A cold northerly wind, a good covering of snow and the whole of the north and east of Britain grinds to a halt.
Spare a thought, however, for the people of Canada and the USA in the north east of North America. The ‘Big Freeze’ of 1998 was on quite a different scale to the sort of cold weather we usually experience.
In the January of 1998 the worst ice storm in living memory hit the densely populated provinces of Eastern Canada and the states of North East USA. Temperatures in Winnipeg fell to -36 degrees Celsius, and...
...even in New York, which is way south of Britain, the thermometer registered -15.
Strong winds from the Arctic brought snowstorms to the east of the USA. 60 mile an hour winds and heavy snowfalls produced snowdrifts up to 15 feet deep, blocking roads, closing airports and other transport services, and causing over 100 deaths.

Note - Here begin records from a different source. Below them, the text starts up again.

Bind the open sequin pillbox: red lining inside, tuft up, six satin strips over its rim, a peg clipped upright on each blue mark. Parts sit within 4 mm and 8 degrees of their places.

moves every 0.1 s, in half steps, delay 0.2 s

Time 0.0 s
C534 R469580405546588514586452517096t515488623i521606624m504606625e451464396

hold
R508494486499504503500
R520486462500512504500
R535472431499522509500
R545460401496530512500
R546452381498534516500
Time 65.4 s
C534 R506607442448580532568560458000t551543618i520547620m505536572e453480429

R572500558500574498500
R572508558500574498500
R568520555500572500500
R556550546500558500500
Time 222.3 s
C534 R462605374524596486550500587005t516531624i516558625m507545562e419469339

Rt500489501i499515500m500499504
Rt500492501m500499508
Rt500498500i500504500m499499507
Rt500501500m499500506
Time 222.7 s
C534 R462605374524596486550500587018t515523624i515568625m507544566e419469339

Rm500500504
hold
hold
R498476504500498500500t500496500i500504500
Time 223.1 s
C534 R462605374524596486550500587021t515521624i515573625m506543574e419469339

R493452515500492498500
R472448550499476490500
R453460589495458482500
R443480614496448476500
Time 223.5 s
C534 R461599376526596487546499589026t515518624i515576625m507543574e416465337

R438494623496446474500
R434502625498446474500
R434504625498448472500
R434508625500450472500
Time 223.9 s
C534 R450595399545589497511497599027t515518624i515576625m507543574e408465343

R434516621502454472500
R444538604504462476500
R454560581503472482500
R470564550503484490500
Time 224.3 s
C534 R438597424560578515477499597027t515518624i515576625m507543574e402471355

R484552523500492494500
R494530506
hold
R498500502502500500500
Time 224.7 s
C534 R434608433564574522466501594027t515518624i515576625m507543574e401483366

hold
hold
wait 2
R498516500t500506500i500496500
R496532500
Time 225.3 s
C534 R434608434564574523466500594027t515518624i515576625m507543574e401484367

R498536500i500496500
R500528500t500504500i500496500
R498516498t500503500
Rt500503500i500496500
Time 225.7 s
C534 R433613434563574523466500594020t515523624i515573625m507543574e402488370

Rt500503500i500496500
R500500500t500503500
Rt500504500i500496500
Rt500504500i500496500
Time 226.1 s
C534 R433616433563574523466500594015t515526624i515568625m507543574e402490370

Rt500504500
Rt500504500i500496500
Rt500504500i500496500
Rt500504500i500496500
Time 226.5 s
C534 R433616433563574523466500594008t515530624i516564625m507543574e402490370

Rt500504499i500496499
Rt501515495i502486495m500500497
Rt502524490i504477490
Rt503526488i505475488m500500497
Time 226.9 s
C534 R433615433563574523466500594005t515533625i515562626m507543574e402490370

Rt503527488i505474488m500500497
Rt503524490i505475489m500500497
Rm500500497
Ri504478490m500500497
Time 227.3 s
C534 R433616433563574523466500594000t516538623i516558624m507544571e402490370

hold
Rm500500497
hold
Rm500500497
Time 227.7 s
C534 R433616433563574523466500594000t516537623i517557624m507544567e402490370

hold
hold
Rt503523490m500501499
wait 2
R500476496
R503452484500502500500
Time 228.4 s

Further north in Canada the effects were even worse. Rain and supercooled droplets ( rain droplets at a temperature below 0 degrees Celsius) fell on frigid surfaces.
Freezing instantly the water produced layers of ice up to 50 mm thick on electric cables; the system collapsed…...
… ..leaving over 3 million people with no electricity by the 9 th. of January.
In this country we would call it ‘rime’ on exposed structures. On frozen surfaces like roads, supercooled droplets may be deposited in a clear layer of ice; black ice, invisible to the naked eye, but deadly to drivers!
In North America millions of children suffered several ‘snow days’ when they were unable to travel to school. Children and Teachers rejoiced!
Polar bears at Philadelphia Zoo were kept inside during the Big Freeze, when their pool froze!! Zoo keepers said they might use the ice covered surfaces to jump over the surrounding fences.